Secondly, BPR currently allows for the exemption of certain business assets from IHT. As it stands, these reliefs can reduce the value of these assets, such as business assets, or shares in qualifying companies, by either 50% or 100% for the purposes of calculating IHT.

Following the Budget, the Government announced that APR and BPR will be subject to change from 6 April 2026. The current relief of 100% will continue and apply to the first £1m of combined agricultural and business property, subsequently decreasing to 50% thereafter. 

Additionally, where there are assets which are transferred during a person(s) lifetime on or after 30 October 2024 and where the deceased passes away on or after 6 April 2026, these allowances will apply. 

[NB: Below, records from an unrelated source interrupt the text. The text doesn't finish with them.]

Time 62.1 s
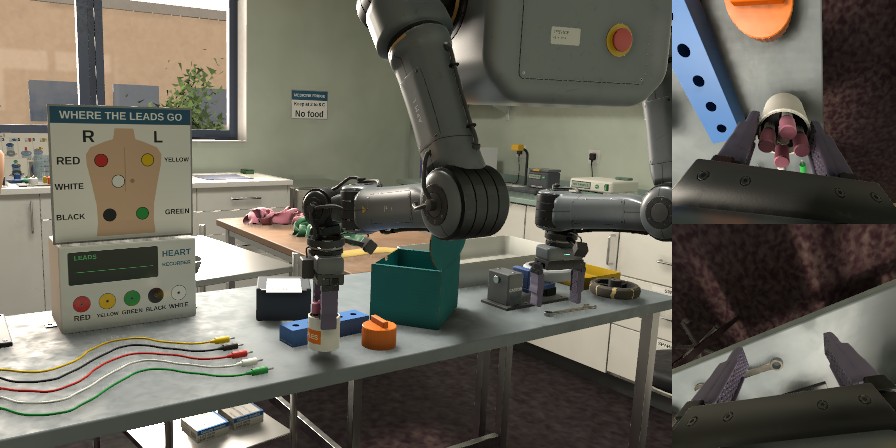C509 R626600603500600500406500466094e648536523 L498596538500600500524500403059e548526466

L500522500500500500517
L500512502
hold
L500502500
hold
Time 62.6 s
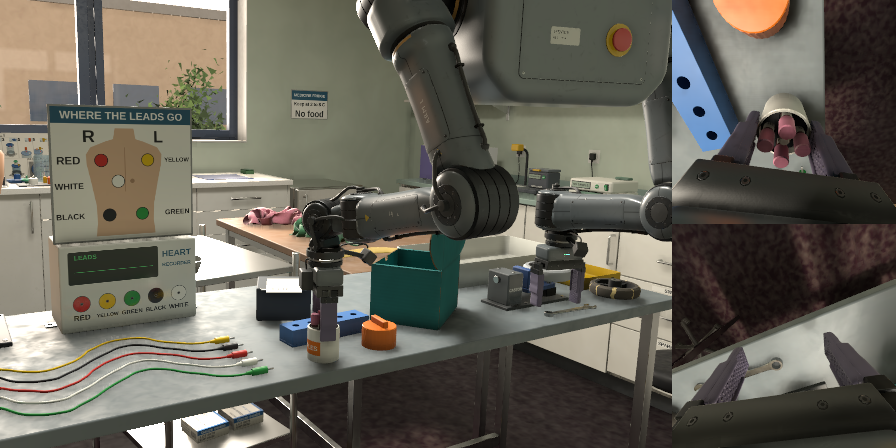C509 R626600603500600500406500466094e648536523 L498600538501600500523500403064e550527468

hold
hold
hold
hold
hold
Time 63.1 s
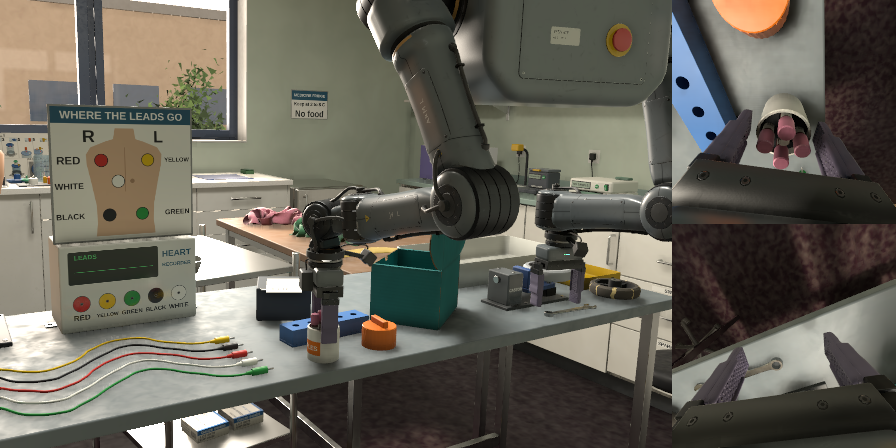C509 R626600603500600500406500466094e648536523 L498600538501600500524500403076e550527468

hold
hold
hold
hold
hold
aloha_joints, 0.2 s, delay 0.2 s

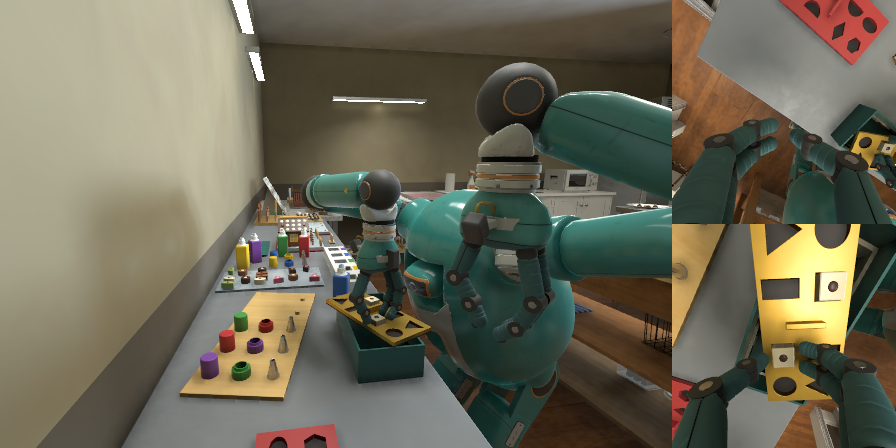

These changes could have a significant effect on the financial health of such businesses and could result in many family run businesses having to be liquidated to cover the cost of any IHT liability.

 

4. Reduced Relief on AIM and unlisted shares

As it stands, usually shares which are held on the Alternative Investment Market (the AIM Exchange) will qualify for business relief, which means that they can be inherited without the worry of them attracting IHT. However, this is conditional on them being held for at least two years prior to death. 

The Budget saw that this relief on the shares will be reduced from 100% to 50%, for shares which are passed on from April 2026. 

As a result, this may affect those who have invested directly in a company or through a share portfolio and it is estimated that this will affect 0.3% of Estates each year.

 

5. Definition of ‘Residence’ for IHT purposes

Currently, a person’s ‘domicile’ determines the level of IHT to be paid from their Estate. From April 2025, the definition of domicile for IHT purposes will change to a definition of ‘residence’ meaning that ‘long-term residents’ will be subject to IHT on assets held all around the world and not only assets held within the UK. 

A person will be considered a long-term resident of the UK where an individual has been a UK resident for at least 10 of the last 20 tax years, prior to the year of death. Additionally, where a deceased individual is under 20 years old, they will be considered a long-term resident if they have been a UK resident for at least 50% of tax years throughout their lifetime.

This change may affect people who have assets abroad, particularly those who use offshore trusts and accounts to shelter their assets from any UK IHT liability.